IN THE COMMONWEALTH COURT OF PENNSYLVANIA
Kelley Coogan :
:
v. : No. 1915 C.D. 2017
: Submitted: November 2, 2018
Commonwealth of Pennsylvania, :
Department of Transportation, :
Bureau of Driver Licensing, :
Appellant :
BEFORE: HONORABLE ROBERT SIMPSON, Judge
HONORABLE P. KEVIN BROBSON, Judge
HONORABLE ELLEN CEISLER, Judge
OPINION NOT REPORTED
MEMORANDUM OPINION
BY JUDGE SIMPSON FILED: January 4, 2019
In this appeal, the Department of Transportation, Bureau of Driver
Licensing (PennDOT) asks whether the Court of Common Pleas of Philadelphia
County (trial court) erred in sustaining the statutory appeal of Kelley Coogan
(Licensee) and rescinding the one-year suspension of her operating privilege
imposed pursuant to Section 1547(b)(1)(i) of the Vehicle Code, commonly known
as the Implied Consent Law.1 PennDOT contends the arresting officer credibly
testified that he asked Licensee to submit to a chemical blood test and that
Licensee refused to submit to the test.
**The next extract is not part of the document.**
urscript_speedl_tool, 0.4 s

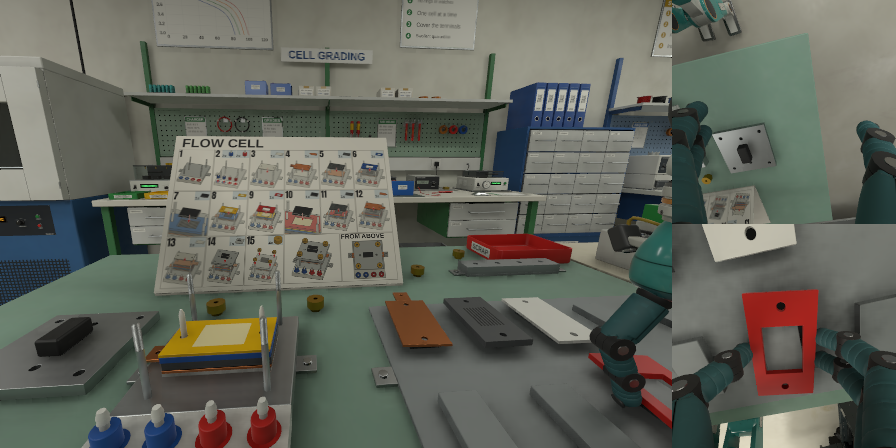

Thus, PennDOT asserts, this Court should
reinstate the one-year suspension of Licensee’s operating privilege. Upon review,
we reverse.
1
Section 1547(b)(1)(i) requires any person placed under arrest for driving under the
influence “to submit to chemical testing … [and if that person] refuses to do so, the testing shall
not be conducted but upon notice by the police officer, [PennDOT] shall suspend the operating
privilege of the person … for a period of 12 months.” 75 Pa. C.S. §1547(b)(1)(i).
PennDOT notified Licensee of the one-year suspension of her
operating privilege as a result of her refusal to submit to chemical testing.
Licensee appealed to the trial court.
The trial court held a hearing at which PennDOT presented the
testimony of Pennsylvania State Police Trooper Ryan Kovacs (Trooper Kovacs).
It also presented a packet of certified documents. Licensee, who appeared with
counsel, testified on her own behalf. She also presented a copy of PennDOT’s DL-
26B Form and a CD-ROM that contained a video recording from an on-board
device in Trooper Kovacs’ patrol vehicle.
In its Pa. R.A.P. 1925(a) opinion, the trial court set forth the following
factual background. Trooper Kovacs testified that in March 2017, he observed
Licensee commit multiple traffic violations while driving westbound on Interstate
76. Trooper Kovacs testified he observed Licensee’s vehicle drift out of its lane
across the dotted lines. Trooper Kovacs then observed Licensee’s vehicle exit the
highway onto a two-lane ramp. Licensee drove her vehicle on top of the center
dotted lines all the way down the ramp. Upon reaching the end of the ramp,
Trooper Kovacs testified, Licensee did not use a turn signal when she made a right
turn onto Green Lane. Trooper Kovacs also observed Licensee’s vehicle come to a
complete stop at a traffic light where it stopped ahead of the pedestrian crosswalk
line.
At that point, Trooper Kovacs initiated a traffic stop. Upon
encountering Licensee, Trooper Kovacs detected the odor of alcohol emanating
2
from Licensee’s vehicle. He also observed Licensee’s speech was slurred and her
eyes were glassy and bloodshot. Trooper Kovacs instructed Licensee to exit her
vehicle. He then conducted three field sobriety tests; however, Licensee did not
complete any of the tests in a satisfactory manner. Trooper Kovacs also attempted
to perform a preliminary breath test, but he could not collect an adequate sample.
Trooper Kovacs arrested Licensee for driving under the influence of
alcohol (DUI). He then placed Licensee into the backseat of his patrol vehicle
where he read Licensee the implied consent warnings and spoke to Licensee about
submitting to a blood test. Trooper Kovacs testified Licensee was “kind of going
back and forth about taking the test” and was “asking for further explanation about
what the test meant.” Reproduced Record (R.R.) at 16a. Trooper Kovacs further
testified that he explained to Licensee he was transporting her to the police
detention unit (PDU) so a nurse could perform a blood test, “what happens with the
blood and how it works with the court and charging and that she can go to court
and everything like that.” R.R. at 17a. Trooper Kovacs testified that, upon arrival
at the PDU, Licensee stated she was not willing to undergo a blood test. Trooper
Kovacs deemed Licensee’s decision not to undergo the blood test a refusal, and he
released Licensee into the PDU’s custody.
After the hearing, the trial court issued an order sustaining Licensee’s
appeal. PennDOT filed a notice of appeal to this Court, and the trial court directed
it to file a concise statement of the errors complained of on appeal pursuant to Pa.
R.A.P. 1925(b), which it did. The trial court then issued an opinion pursuant to Pa.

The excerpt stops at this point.